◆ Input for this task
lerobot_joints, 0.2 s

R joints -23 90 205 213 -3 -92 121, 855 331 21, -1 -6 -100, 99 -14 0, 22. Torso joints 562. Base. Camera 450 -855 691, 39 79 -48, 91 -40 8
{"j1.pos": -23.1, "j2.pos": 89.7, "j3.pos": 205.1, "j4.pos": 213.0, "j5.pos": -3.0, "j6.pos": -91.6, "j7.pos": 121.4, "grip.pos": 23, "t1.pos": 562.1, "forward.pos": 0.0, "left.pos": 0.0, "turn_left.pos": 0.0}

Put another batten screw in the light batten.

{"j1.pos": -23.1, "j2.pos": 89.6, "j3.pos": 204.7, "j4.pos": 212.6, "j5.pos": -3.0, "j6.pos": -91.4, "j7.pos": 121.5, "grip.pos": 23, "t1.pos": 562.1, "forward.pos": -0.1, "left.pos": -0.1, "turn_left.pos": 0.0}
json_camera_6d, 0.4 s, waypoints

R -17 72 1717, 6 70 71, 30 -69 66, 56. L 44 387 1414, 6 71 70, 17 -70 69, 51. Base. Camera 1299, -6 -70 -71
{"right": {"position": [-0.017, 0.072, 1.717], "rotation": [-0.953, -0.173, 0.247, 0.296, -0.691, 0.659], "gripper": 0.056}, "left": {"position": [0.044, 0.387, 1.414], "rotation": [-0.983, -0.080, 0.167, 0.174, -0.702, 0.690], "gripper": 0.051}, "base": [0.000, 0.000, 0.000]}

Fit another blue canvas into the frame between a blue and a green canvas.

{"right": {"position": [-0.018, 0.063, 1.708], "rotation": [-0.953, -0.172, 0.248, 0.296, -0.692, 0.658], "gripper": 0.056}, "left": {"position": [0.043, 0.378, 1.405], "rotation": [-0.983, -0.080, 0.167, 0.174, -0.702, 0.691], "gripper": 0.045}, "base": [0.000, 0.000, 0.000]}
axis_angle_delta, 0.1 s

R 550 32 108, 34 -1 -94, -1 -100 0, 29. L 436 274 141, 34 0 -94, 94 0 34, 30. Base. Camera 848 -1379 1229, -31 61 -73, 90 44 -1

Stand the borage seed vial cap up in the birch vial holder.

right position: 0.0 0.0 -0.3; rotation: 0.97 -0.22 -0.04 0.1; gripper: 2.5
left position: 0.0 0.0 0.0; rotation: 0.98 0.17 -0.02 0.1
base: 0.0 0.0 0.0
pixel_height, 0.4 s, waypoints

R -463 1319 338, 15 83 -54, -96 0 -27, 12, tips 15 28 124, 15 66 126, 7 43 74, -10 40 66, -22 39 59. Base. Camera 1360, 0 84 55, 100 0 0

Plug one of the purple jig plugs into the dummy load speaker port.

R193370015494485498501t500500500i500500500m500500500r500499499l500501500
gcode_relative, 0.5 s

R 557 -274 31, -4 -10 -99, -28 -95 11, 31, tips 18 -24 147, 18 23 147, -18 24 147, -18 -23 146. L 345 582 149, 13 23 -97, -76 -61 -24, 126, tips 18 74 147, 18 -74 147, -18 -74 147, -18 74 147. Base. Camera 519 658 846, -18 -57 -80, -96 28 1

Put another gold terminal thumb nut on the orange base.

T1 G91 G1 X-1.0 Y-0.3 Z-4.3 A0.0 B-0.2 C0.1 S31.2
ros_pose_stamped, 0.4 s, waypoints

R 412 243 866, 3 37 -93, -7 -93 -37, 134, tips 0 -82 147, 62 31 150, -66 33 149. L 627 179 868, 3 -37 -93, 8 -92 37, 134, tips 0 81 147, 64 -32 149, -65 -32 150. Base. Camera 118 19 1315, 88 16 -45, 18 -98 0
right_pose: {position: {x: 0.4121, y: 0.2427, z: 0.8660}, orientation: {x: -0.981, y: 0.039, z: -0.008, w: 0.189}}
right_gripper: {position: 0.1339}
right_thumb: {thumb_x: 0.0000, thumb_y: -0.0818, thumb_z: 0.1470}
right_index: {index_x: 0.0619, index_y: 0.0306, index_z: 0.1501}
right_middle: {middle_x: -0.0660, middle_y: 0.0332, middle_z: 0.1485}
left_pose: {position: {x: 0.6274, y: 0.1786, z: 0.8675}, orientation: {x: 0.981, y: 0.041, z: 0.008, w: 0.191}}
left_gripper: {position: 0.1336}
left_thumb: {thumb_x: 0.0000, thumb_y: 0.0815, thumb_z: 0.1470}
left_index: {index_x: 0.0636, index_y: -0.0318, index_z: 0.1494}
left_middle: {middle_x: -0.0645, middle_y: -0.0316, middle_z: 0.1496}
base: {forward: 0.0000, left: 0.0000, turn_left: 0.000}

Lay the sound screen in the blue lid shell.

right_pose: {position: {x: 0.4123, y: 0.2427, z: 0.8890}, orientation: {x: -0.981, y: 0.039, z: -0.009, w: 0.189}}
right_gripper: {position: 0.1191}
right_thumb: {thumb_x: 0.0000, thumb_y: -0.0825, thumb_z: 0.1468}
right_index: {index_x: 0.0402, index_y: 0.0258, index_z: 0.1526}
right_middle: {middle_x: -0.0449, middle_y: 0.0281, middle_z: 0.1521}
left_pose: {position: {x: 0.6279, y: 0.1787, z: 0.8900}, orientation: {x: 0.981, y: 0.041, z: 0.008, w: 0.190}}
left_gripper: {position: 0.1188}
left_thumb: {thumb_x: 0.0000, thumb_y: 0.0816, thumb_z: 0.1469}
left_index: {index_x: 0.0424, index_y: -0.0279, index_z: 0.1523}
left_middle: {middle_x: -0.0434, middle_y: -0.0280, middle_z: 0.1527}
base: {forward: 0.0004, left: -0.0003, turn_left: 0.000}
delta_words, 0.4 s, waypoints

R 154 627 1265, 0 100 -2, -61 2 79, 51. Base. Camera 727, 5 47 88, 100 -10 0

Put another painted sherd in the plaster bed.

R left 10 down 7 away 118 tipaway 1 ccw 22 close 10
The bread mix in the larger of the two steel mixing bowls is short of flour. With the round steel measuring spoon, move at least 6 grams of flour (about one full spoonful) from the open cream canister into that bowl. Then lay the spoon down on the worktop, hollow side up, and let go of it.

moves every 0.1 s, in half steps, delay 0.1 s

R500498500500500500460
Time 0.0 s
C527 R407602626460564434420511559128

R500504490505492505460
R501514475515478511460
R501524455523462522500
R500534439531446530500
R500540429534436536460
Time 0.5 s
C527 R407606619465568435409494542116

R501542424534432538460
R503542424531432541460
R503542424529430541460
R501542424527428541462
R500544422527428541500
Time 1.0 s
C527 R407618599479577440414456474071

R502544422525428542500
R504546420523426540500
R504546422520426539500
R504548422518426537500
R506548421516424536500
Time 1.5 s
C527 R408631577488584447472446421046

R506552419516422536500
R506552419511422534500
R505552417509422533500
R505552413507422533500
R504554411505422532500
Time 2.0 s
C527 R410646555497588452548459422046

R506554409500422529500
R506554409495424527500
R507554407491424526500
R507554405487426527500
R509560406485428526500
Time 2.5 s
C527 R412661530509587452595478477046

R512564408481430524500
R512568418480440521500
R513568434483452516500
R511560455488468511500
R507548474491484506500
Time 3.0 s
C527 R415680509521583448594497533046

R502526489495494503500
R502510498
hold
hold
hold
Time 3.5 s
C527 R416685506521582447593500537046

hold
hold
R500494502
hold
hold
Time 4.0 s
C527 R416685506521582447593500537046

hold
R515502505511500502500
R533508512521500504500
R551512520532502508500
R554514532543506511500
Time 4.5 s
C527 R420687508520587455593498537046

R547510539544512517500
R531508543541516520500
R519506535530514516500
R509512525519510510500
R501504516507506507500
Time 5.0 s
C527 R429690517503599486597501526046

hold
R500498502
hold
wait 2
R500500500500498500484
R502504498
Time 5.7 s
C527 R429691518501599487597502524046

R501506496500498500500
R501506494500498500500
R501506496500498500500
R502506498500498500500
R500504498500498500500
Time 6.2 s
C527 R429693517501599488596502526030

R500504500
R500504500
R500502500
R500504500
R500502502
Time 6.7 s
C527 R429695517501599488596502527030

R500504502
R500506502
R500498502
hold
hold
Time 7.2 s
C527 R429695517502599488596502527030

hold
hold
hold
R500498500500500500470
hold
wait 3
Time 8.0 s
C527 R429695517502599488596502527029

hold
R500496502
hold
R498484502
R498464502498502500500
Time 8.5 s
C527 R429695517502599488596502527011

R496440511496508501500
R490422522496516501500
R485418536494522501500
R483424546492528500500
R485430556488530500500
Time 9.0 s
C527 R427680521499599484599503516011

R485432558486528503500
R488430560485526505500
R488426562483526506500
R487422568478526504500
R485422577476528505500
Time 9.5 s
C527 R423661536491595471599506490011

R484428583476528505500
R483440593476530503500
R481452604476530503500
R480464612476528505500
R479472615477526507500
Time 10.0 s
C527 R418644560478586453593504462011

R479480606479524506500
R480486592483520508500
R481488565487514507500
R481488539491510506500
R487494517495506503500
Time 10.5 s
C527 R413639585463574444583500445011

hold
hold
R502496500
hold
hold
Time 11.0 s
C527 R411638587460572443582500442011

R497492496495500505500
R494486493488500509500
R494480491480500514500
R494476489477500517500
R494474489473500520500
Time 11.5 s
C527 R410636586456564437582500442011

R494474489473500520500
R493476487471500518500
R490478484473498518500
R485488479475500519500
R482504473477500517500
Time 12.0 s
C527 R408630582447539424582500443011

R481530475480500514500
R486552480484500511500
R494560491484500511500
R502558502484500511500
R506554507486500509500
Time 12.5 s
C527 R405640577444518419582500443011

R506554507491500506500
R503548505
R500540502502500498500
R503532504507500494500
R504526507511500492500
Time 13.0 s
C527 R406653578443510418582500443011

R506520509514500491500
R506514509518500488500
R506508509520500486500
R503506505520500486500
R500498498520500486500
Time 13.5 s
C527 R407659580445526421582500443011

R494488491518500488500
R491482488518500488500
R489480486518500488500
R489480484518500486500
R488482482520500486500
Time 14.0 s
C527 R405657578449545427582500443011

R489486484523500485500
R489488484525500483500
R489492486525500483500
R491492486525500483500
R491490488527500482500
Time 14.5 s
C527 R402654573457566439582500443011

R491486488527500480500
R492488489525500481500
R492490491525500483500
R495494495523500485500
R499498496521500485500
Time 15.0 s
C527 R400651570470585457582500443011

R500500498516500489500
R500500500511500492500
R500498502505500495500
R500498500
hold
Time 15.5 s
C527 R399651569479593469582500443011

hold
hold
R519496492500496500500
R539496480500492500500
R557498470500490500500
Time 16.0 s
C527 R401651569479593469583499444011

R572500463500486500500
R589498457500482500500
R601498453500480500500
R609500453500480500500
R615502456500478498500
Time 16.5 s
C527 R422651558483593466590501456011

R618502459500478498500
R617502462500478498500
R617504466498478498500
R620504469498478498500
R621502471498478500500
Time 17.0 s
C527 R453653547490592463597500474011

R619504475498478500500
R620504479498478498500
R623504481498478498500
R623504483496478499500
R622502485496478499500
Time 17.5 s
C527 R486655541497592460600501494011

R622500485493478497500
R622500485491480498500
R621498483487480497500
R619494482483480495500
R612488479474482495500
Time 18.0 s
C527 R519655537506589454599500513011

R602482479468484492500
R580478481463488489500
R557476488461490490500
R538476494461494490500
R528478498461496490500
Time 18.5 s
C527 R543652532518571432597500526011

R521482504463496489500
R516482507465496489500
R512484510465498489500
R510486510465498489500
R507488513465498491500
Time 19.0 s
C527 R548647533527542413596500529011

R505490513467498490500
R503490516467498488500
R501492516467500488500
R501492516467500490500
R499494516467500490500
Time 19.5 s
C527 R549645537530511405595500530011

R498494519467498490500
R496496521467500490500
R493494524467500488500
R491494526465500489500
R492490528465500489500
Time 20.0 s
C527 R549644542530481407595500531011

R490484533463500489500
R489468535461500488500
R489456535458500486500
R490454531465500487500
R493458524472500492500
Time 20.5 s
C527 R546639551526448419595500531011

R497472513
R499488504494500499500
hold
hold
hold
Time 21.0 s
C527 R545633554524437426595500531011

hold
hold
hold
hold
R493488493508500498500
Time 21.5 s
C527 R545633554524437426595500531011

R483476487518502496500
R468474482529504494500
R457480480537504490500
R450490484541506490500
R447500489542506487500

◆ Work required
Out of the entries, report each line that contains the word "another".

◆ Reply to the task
Put another batten screw in the light batten.
Fit another blue canvas into the frame between a blue and a green canvas.
Put another gold terminal thumb nut on the orange base.
Put another painted sherd in the plaster bed.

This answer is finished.